Uma das medidas investigativas adotadas na investigação foi a elaboração de laudo pericial indireto produzido pela Polícia Federal, com base nos elementos probatórios juntados no tempo dos fatos, que concluiu que a morte ocorreu entre 01:00 e 03:00 da madrugada do dia 18/04/2020.
Com o avanço das investigações foi possível chegar ao possível autor do crime que, segundo apurado, recaem suspeitas da prática de outros homicídios. Atualmente, encontra-se preso preventivamente pela prática de outro crime de homicídio, ocorrido, aproximadamente, 8 (oito) meses após a morte de ARI. Na operação foi decretada nova prisão preventiva pela 3ª Vara Federal Criminal. A motivação do crime ainda será melhor esclarecido pela Polícia Federal de Ji-Paraná, que está à frente das investigações.
Conforme dispõe o art. 7º do Código de Processo Penal, para verificar a possibilidade de haver a infração sido praticada de determinado modo, a Polícia Federal irá proceder, antes do término das investigações, à reprodução simulada dos fatos visando confrontar as possíveis versões para a dinâmica do crime de homicídio qualificado. A pena para este crime pode chegar até 30 anos (Art. 121, §2º, IV, do Código Penal).
Neidinha Suruí, ativista indígena e fundadora da Kanindé– Associação de Defesa Etnoambiental, acompanhou de perto a luta pela busca de respostas e justiça, junto com a família e lideranças do povo URU EU WAU WAU, também conversou com nossa equipe e disse: “ A prisão me deixa um pouco mais aliviada, pois estamos esperando isto desde 2020, e esperamos que a Justiça seja feita, e que sejam retirados todos os invasores da Terra Indígena Uru-eu-wau-wau. É super importante que a Policia Federal dê continuidade as operações de fiscalização. O Ari era um protetor da floresta, e sua luta tem que continuar. É fundamental que a PF der continuidade as ações de proteção do território, pois o que temos visto é que a grilagem de terra, o roubo de madeira e garimpo tem gerado cada vez mais violência, e precisamos ter paz e sossego.” Afirma a ativista.
E agora ?
Quando perguntado o que se espera a partir de agora o irmão de Ari respondeu: “Que seremos reconhecido e respeitado, porque sem respeito somos sujeito a qualquer discriminação e ameaças.” Diz a liderança indígena.

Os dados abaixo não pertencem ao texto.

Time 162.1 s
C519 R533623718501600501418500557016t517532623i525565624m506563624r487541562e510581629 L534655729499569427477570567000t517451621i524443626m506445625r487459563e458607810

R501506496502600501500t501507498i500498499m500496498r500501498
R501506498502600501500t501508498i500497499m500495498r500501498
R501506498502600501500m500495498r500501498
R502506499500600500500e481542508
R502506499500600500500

Já a sobrinha do Guerreiro assassinado diz que espera que de fato a justiça seja feita: “Que haja realmente uma justiça, que ele não saia tão cedo da prisão, apesar de eleter sido preso ainda temos o medo e é o que estamos acostumados a ver, ver pessoas como esse assassino ser preso e poucos dias depois ser solto.” Afirma.
De acordo com a PF, o suspeito cumpre outro mandado de prisão preventiva devido a outra acusação de homicídio supostamente comedido 08 meses após a morte de Ari. As causas dos assassinatos ainda devem ser esclarecidas.